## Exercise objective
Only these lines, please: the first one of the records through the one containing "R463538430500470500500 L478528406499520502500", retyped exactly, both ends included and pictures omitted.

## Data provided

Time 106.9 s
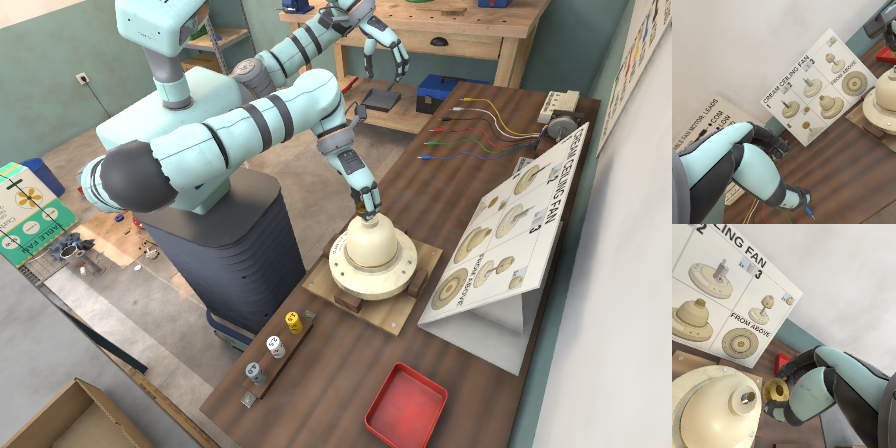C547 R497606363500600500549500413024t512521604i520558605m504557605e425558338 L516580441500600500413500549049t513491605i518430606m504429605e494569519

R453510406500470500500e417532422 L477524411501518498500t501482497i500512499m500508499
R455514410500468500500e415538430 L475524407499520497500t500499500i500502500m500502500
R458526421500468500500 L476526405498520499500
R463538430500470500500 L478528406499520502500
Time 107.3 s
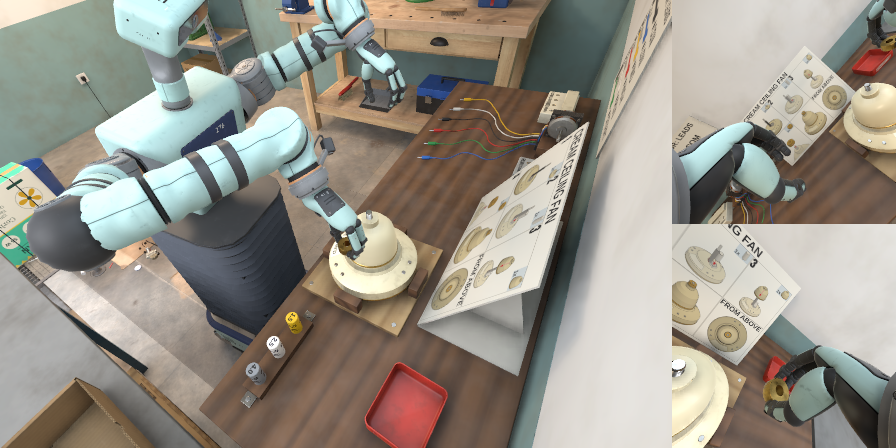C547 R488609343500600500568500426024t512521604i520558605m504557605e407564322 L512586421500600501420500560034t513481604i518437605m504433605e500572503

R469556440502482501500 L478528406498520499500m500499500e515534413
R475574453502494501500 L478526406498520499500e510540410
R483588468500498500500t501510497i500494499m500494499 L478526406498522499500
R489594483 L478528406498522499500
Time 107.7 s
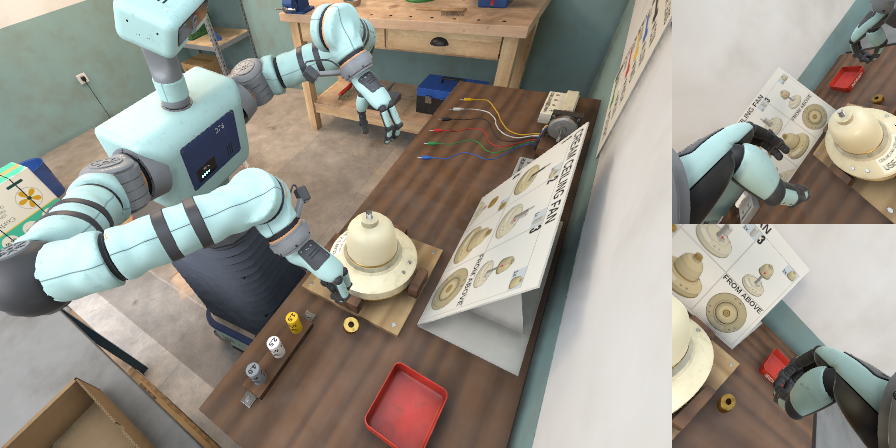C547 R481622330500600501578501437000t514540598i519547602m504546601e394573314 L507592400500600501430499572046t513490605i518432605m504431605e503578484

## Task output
Time 106.9 s
C547 R497606363500600500549500413024t512521604i520558605m504557605e425558338 L516580441500600500413500549049t513491605i518430606m504429605e494569519

R453510406500470500500e417532422 L477524411501518498500t501482497i500512499m500508499
R455514410500468500500e415538430 L475524407499520497500t500499500i500502500m500502500
R458526421500468500500 L476526405498520499500
R463538430500470500500 L478528406499520502500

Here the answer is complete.